> Mag > Cinéma > La précieuse marchandise en salle
La mise en animation par l’équipe menée par Michel Hazanavicius du conte écrit par Jean-Claude Grumberg avait fortement impressionné lors de sa projection au Festival d’Annecy. La sortie en salle imminente de ce film est l’occasion de revenir sur l’article que nous avions publié au visionnage de ce drame.
Et pourtant, c’est bien avec la forme d’un conte que démarre La Plus Précieuse des marchandises. Pauvre bûcheron et pauvre bûcheronne affrontent un hiver de disette au cœur de leur forêt. Le bûcheron a des allures d’ogre (servi par la formidable voix de Grégory Gadebois) et sa femme porte les traits rugueux d’une vie rude.

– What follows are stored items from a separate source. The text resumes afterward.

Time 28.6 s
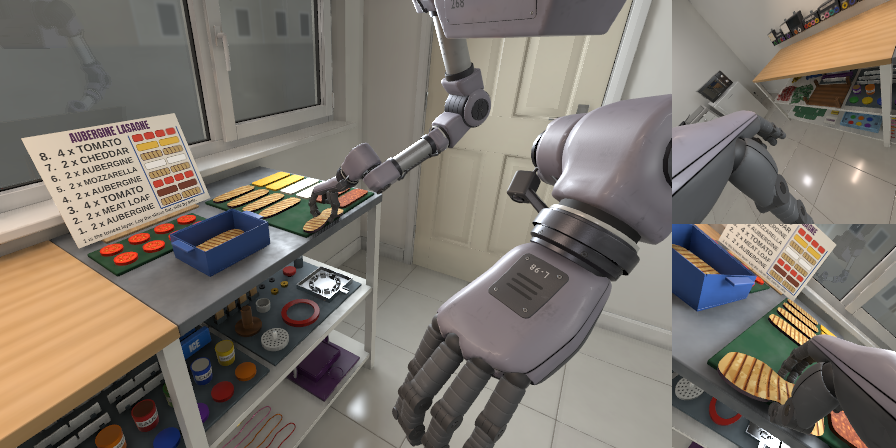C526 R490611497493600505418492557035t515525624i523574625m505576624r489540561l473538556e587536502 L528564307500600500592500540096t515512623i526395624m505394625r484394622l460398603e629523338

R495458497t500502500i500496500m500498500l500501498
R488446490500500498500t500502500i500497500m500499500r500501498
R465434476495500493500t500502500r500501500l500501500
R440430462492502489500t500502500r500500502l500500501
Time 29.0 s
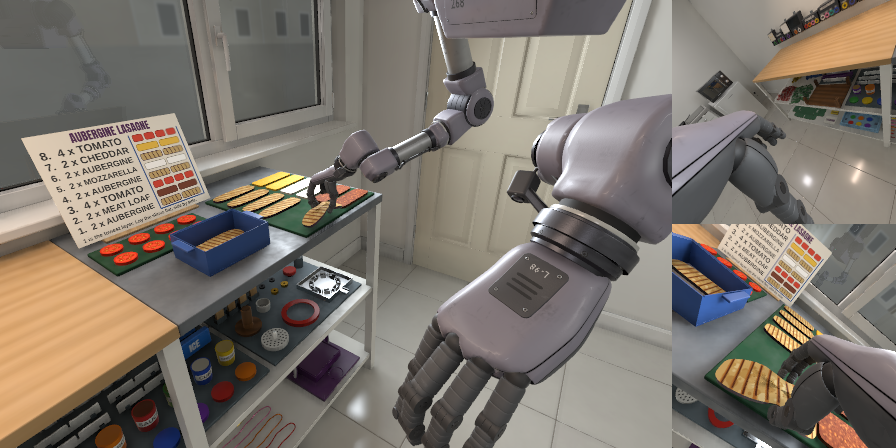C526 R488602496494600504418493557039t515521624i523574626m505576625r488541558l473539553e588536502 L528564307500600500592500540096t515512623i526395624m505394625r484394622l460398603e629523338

Alors que pauvre bûcheronne pleure son enfant disparu, un des nombreux trains de passage largue une étonnante cargaison dans la neige : un bébé. Cette précieuse marchandise devient l’objet d’attention de la bûcheronne, puis de son mari attendri au fil des mois, puis de l’ermite mystérieux et enfin, de son véritable père. Car ce père a pris la terrible décision d’abandonner son bébé depuis le train qui l’emmène vers Auschwitz. Abandonner pour peut-être sauver. La petite histoire rejoint la grande Histoire et les indices laissent place à des images sans concession sur ce qu’il se passe dans les camps de la mort.
L’animation peut montrer ce qu’un film en prise de vues réelles aurait sans doute évité. L’acmé est la vision des visages décharnés, hurlant, faisant penser au célèbre tableau Le Cri de Munch.

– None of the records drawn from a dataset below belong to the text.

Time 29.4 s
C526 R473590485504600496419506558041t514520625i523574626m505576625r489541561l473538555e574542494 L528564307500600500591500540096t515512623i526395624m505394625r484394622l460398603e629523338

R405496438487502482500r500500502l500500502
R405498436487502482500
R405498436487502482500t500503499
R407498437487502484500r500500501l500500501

Michel Hazanavicius, monté sur scène avant la projection avec une petite partie de l’équipe, nous avait prévenu : la décontraction et l’enthousiasme de l’équipe détonne avec ce qui va suivre. En effet. Il profite de la tribune pour confesser que réaliser un film d’animation est plus long qu’un film de prise de vues réelles, un parcours semé d’embûches qui plus est. Quelques rires complices dans la salle. Puis le noir se fait et le récit commence.

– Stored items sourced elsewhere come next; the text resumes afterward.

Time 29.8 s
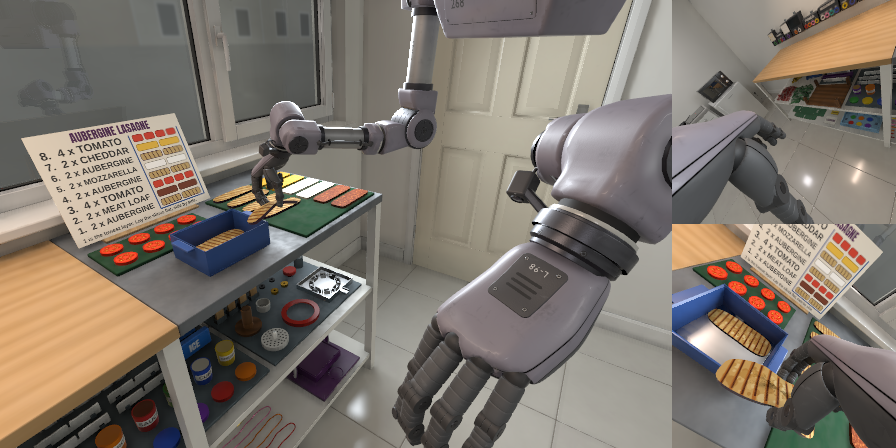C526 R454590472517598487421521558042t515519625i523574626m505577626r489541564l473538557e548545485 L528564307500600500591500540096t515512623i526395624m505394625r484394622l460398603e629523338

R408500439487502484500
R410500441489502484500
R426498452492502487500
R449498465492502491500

Nous sommes charmés par les paysages au fil des saisons, rappelant les tableaux des grands peintres du XIXe siècle, et happés par les visages des personnages si singuliers, comme gravés. Tout le film emprunte une ligne de crête entre la noirceur et la lumière, semblable à cet oiseau qui vole de la forêt au camp formant ce lien invisible entre le bébé devenu jeune enfant et son père. C’est intelligent, poignant et puissant.